Event review: Keeping Calm in Croydon at the Croydon Literary Festival

By - Thursday 14th September, 2017

Croydon’s first literary festival was the scene of a thought-provoking session on mental well-being

September 2017 is proving especially good for seeing Croydon at its best. The month-long Warhol Croydon event and the first Croydon Literary Festival together have really been putting our town on the map.

Croydon’s inaugural literary festival was a day-long event held on Saturday 9th September in the David Lean Cinema in Katharine Street. I was particularly interested in the sound of the second session, entitled Keeping Calm in Croydon, but must admit that I didn’t properly read the rubric and turned up expecting something locally-focussed, along the lines of how to deal with the stress arising from encountering threatening groups of males in Queen’s Gardens, or the impact of the seemingly endless battle against anti-social behaviour behind the flats where I live!

Instead we were presented with something far more wide-reaching, very important and hard-hitting. The first speaker was Sunday Express editor Martin Townsend, whose father suffered from bi-polar disorder. Martin has written a book about his relationship with his father, The Father I Had, which won MIND‘s Book of the Year award in 2008.

We discussed how many people suffering from depression self-medicate

As Sunday Express editor, Martin was inspired to take up the campaign for better mental health awareness by an appalling Sun newspaper headline in 2003. ‘Bonkers Bruno locked up’, it read, above a story that referred to former boxer Frank Bruno as a ‘nut’ following his admission to a psychiatric hospital.

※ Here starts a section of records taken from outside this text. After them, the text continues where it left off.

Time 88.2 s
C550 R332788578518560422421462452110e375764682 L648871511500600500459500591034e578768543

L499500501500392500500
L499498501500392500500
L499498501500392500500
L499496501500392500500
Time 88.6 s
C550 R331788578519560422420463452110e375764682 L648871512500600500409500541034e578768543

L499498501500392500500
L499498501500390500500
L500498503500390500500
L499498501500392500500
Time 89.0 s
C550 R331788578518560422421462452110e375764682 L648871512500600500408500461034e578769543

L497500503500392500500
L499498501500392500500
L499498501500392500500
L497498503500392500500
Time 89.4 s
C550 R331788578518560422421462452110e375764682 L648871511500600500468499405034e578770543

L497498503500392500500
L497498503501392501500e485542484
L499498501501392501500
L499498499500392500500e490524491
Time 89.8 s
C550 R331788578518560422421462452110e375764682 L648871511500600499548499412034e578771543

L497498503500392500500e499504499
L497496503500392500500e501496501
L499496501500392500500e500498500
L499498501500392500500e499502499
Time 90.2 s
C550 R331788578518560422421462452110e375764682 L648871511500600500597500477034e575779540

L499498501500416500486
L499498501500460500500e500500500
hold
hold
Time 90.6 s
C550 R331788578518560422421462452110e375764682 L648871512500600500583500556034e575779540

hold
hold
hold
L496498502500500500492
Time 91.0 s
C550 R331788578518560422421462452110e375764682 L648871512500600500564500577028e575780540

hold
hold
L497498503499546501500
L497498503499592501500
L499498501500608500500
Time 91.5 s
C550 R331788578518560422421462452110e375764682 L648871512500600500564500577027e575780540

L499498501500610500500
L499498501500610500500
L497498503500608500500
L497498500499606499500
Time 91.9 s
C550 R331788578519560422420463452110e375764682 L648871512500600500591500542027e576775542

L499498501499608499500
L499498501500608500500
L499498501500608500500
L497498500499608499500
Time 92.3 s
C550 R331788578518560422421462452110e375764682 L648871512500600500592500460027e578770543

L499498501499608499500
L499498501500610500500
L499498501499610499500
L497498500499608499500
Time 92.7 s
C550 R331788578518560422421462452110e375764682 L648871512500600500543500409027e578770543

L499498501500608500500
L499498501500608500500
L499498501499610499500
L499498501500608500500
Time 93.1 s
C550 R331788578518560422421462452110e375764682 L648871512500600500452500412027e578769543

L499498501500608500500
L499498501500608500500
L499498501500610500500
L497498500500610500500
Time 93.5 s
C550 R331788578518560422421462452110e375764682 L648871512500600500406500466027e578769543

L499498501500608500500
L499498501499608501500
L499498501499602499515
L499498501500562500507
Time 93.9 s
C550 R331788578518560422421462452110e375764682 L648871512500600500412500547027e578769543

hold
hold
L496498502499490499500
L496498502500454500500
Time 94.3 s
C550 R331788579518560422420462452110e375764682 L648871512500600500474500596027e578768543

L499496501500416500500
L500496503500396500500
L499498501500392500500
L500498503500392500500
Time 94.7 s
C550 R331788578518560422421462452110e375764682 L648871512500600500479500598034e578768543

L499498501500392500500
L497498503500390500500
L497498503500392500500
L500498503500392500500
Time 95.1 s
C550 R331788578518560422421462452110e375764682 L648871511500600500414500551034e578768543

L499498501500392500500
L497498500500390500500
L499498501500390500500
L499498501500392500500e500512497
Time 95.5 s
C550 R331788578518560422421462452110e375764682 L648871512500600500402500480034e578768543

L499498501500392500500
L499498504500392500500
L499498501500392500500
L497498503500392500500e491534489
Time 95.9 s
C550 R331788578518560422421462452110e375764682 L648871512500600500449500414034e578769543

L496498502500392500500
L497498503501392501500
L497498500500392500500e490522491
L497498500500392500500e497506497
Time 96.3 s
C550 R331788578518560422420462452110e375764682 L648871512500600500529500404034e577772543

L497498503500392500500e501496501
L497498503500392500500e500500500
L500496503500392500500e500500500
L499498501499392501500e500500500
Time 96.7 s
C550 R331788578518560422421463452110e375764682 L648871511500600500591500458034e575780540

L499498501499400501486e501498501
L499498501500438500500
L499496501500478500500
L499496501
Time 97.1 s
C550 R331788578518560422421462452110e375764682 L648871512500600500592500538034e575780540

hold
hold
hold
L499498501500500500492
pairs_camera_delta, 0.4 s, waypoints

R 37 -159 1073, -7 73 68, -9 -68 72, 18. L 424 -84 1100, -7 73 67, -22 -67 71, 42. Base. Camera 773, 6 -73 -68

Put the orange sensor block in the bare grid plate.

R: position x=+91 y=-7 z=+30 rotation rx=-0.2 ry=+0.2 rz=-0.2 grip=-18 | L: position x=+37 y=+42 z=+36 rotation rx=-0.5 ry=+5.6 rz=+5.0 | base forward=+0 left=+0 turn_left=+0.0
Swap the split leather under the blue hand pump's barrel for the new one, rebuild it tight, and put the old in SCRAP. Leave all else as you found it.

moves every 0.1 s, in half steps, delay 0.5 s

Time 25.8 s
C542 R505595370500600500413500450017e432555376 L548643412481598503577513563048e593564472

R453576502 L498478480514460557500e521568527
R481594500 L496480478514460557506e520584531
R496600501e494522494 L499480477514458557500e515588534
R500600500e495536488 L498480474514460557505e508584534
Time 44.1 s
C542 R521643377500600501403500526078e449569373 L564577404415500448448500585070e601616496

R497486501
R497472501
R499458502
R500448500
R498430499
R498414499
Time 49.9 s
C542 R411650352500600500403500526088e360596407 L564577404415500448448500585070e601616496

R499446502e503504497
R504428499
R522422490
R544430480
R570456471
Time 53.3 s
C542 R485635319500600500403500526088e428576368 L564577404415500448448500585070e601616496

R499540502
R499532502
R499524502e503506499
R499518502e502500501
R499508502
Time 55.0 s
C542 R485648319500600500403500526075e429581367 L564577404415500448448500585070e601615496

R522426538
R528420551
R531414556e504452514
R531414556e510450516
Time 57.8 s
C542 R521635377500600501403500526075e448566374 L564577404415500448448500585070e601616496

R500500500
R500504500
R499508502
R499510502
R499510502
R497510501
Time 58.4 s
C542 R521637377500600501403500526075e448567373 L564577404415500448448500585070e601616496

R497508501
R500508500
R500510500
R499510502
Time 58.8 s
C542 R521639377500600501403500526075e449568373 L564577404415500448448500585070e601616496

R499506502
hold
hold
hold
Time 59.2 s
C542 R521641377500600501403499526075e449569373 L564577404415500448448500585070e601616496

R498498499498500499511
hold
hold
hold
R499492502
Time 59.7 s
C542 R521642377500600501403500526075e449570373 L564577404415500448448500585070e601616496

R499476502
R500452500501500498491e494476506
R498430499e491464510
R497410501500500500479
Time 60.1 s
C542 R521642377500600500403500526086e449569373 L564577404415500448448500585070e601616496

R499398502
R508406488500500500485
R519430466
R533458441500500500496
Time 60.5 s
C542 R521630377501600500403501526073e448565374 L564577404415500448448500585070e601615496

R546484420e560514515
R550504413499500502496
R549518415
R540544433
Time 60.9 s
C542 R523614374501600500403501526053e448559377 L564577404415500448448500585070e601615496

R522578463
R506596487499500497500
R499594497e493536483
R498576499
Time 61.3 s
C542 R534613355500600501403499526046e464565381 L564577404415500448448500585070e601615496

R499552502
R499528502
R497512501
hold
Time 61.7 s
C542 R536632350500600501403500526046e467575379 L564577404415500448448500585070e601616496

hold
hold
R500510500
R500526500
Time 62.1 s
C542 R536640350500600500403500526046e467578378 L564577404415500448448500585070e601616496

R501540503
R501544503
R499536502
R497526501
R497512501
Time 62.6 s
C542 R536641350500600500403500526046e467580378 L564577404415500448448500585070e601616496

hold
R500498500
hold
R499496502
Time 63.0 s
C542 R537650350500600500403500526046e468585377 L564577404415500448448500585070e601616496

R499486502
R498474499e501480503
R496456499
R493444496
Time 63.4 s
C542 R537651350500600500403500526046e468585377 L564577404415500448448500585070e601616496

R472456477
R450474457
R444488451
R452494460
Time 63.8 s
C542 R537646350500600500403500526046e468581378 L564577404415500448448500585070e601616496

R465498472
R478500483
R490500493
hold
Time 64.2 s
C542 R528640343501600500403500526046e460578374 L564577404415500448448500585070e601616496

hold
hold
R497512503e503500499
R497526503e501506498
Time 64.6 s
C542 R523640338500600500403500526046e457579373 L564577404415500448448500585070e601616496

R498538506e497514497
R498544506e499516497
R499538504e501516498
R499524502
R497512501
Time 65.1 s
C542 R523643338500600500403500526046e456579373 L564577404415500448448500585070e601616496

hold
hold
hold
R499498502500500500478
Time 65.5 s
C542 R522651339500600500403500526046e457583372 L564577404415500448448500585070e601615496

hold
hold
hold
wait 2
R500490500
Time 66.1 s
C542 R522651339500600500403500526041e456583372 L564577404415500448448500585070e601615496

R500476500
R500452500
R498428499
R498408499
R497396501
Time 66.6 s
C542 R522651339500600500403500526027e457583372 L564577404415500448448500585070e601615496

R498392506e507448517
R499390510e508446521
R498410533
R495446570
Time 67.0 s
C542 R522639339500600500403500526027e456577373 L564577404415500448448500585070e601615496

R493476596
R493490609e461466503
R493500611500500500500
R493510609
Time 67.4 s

Martin told us the story of his father’s illness, which resonated with me as I have a friend who suffered from the same illness (happily well controlled now). One of the more humorous memories was his father playing Thunderclap Newman’s ‘Something in the Air’ over and over again. In my friend’s case, the track was the Jacobites’ ‘Pin your Heart to Me’. I was impressed with Martin’s powerful, occasionally emotional account, and it was good to see socially responsible reporting and campaigning from the Sunday Express, especially given the sometimes nasty anti-immigrant headlines peddled by its daily cousin.

Our other speaker was actor Joe McGann, who appeared in the film Property of the State, based on a true story of a disturbed young man seen through the eyes of his sister, Ann Marie. Continued failures by the authorities eventually led to a tragic end.

Police attending a public order offence are much more aware nowadays that mental health issues may be involved

Joe spoke of his battle with depression, making the point that men seem more reluctant to address such issues (an argument that I agree with, but which was challenged during the Q&A session by another audience member). Joe discussed how so many people self-medicate, which does not only refer to excessive drinking or drug use but also, for example, to obsessive use of the gym. Surely “I don’t feel right if I haven’t been to the gym” cannot be right, in the same way that it would be not right to hear someone say: “I don’t feel right unless I have ten pints of beer”.

Joe referred positively to Paul Broks’s book, Into the Silent Land, a selection of case studies in neuropsychology and thoughts on neurological impairments. He also praised comedian Ruby Wax’s tireless work in bringing mental health issues to the forefront. Her personal experiences of depression informed her one woman show, Losing It, and she has become a leading speaker and writer on mental health matters, including an appearance at TEDGlobal 2012, and her book Sane New World: Taming the Mind.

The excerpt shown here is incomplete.